Auflösung sollte genau geprüft werden

Angesichts des Wahlrechtes der Weiterführung oder Auflösung der Abfertigungsrückstellung sollte die Vorteilhaftigkeit der steuerfreien Auflösung überprüft werden. „Je mehr ältere Arbeitnehmer vorhanden und je höher die fiktiven Abfertigungsansprüche sind, desto günstiger wird eine steuerfreie Auflösung sein“, so Wagendorfer.
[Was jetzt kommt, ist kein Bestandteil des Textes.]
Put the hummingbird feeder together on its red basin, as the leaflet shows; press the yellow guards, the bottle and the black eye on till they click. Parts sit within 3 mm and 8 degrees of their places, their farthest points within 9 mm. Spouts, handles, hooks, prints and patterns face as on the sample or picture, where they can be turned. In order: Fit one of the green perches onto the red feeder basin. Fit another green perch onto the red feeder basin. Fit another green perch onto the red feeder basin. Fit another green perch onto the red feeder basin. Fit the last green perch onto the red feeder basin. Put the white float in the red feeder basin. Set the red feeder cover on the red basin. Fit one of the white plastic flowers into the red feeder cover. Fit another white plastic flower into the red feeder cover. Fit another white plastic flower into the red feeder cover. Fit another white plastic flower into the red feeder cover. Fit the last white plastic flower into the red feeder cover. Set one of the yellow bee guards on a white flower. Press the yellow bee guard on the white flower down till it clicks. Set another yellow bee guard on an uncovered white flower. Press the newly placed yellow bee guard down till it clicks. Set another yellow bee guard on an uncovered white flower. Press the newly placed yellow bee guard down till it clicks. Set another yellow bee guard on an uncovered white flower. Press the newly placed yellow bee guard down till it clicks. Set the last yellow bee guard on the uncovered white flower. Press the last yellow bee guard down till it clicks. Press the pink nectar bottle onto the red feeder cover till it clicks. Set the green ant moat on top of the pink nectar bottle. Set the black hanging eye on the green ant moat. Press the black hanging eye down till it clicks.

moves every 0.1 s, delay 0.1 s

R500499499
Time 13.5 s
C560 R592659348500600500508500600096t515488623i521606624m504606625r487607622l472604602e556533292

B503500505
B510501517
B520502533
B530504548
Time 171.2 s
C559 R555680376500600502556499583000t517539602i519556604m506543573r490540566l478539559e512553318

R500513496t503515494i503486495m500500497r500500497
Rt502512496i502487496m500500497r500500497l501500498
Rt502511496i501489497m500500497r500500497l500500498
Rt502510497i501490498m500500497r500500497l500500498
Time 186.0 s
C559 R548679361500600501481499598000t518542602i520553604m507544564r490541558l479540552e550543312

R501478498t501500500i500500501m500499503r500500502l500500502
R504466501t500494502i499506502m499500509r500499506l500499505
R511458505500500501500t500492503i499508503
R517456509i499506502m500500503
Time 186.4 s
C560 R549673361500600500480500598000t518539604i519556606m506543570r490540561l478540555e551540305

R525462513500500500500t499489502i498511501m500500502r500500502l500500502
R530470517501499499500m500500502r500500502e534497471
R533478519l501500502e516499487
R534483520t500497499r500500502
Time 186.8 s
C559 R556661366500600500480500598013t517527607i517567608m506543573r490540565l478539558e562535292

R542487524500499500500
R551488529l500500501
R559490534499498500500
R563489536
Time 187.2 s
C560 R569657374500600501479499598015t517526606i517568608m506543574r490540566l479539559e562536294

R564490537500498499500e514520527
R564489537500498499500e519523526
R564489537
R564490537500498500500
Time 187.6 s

Bei geringer Fluktuation der Arbeitnehmer wäre es tendenziell günstiger, die Abfertigungsrückstellung fortzuführen, denn es könnten noch hohe Beträge an Abfertigungsrückstellungen dotiert werden. Eine geringe Wahrscheinlichkeit, dass eine Abfertigung tatsächlich an einen Arbeitnehmer ausbezahlt werden muss, spricht tendenziell für eine steuerfreie Auflösung der Abfertigungsrückstellung. Was die Wertpapierdeckung betrifft, sollten Unternehmer beachten, dass bei steuerfreier Auflösung der bestehenden Abfertigungsrückstellung für das Jahr 2003 die Wertpapier-deckung ab 1. Jänner 2004 sofort abgebaut werden kann.